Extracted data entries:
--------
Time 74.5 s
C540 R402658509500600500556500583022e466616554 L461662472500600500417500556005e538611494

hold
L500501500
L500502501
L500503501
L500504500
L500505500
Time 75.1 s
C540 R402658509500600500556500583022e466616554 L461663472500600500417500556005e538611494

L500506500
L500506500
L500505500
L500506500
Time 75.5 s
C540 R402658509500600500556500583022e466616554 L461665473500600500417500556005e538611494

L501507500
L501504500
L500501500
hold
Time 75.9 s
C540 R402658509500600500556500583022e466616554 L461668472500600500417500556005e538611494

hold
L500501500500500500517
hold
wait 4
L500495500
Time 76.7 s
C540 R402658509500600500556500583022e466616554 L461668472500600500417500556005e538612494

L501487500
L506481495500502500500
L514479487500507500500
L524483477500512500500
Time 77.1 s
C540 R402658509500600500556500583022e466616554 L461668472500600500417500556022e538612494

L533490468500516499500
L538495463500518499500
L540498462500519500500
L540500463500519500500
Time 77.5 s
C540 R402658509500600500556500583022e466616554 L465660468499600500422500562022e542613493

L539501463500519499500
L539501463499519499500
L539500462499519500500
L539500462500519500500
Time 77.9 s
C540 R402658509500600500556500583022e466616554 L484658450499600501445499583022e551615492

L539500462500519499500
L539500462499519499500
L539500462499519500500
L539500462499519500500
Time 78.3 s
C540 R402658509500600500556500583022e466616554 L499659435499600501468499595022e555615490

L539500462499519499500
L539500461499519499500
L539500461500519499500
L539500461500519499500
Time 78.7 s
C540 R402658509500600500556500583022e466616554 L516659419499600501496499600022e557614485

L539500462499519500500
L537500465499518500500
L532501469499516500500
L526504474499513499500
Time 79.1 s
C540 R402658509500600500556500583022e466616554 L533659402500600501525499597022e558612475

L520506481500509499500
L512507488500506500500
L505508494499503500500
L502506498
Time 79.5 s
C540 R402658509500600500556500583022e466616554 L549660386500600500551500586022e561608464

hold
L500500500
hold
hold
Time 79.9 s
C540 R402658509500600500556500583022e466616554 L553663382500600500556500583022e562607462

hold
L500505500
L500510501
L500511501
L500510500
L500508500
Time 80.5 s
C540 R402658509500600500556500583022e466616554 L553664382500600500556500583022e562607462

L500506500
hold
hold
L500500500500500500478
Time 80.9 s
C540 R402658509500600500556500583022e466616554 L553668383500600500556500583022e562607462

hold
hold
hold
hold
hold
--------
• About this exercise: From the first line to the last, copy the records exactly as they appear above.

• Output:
Time 74.5 s
C540 R402658509500600500556500583022e466616554 L461662472500600500417500556005e538611494

hold
L500501500
L500502501
L500503501
L500504500
L500505500
Time 75.1 s
C540 R402658509500600500556500583022e466616554 L461663472500600500417500556005e538611494

L500506500
L500506500
L500505500
L500506500
Time 75.5 s
C540 R402658509500600500556500583022e466616554 L461665473500600500417500556005e538611494

L501507500
L501504500
L500501500
hold
Time 75.9 s
C540 R402658509500600500556500583022e466616554 L461668472500600500417500556005e538611494

hold
L500501500500500500517
hold
wait 4
L500495500
Time 76.7 s
C540 R402658509500600500556500583022e466616554 L461668472500600500417500556005e538612494

L501487500
L506481495500502500500
L514479487500507500500
L524483477500512500500
Time 77.1 s
C540 R402658509500600500556500583022e466616554 L461668472500600500417500556022e538612494

L533490468500516499500
L538495463500518499500
L540498462500519500500
L540500463500519500500
Time 77.5 s
C540 R402658509500600500556500583022e466616554 L465660468499600500422500562022e542613493

L539501463500519499500
L539501463499519499500
L539500462499519500500
L539500462500519500500
Time 77.9 s
C540 R402658509500600500556500583022e466616554 L484658450499600501445499583022e551615492

L539500462500519499500
L539500462499519499500
L539500462499519500500
L539500462499519500500
Time 78.3 s
C540 R402658509500600500556500583022e466616554 L499659435499600501468499595022e555615490

L539500462499519499500
L539500461499519499500
L539500461500519499500
L539500461500519499500
Time 78.7 s
C540 R402658509500600500556500583022e466616554 L516659419499600501496499600022e557614485

L539500462499519500500
L537500465499518500500
L532501469499516500500
L526504474499513499500
Time 79.1 s
C540 R402658509500600500556500583022e466616554 L533659402500600501525499597022e558612475

L520506481500509499500
L512507488500506500500
L505508494499503500500
L502506498
Time 79.5 s
C540 R402658509500600500556500583022e466616554 L549660386500600500551500586022e561608464

hold
L500500500
hold
hold
Time 79.9 s
C540 R402658509500600500556500583022e466616554 L553663382500600500556500583022e562607462

hold
L500505500
L500510501
L500511501
L500510500
L500508500
Time 80.5 s
C540 R402658509500600500556500583022e466616554 L553664382500600500556500583022e562607462

L500506500
hold
hold
L500500500500500500478
Time 80.9 s
C540 R402658509500600500556500583022e466616554 L553668383500600500556500583022e562607462

hold
hold
hold
hold
hold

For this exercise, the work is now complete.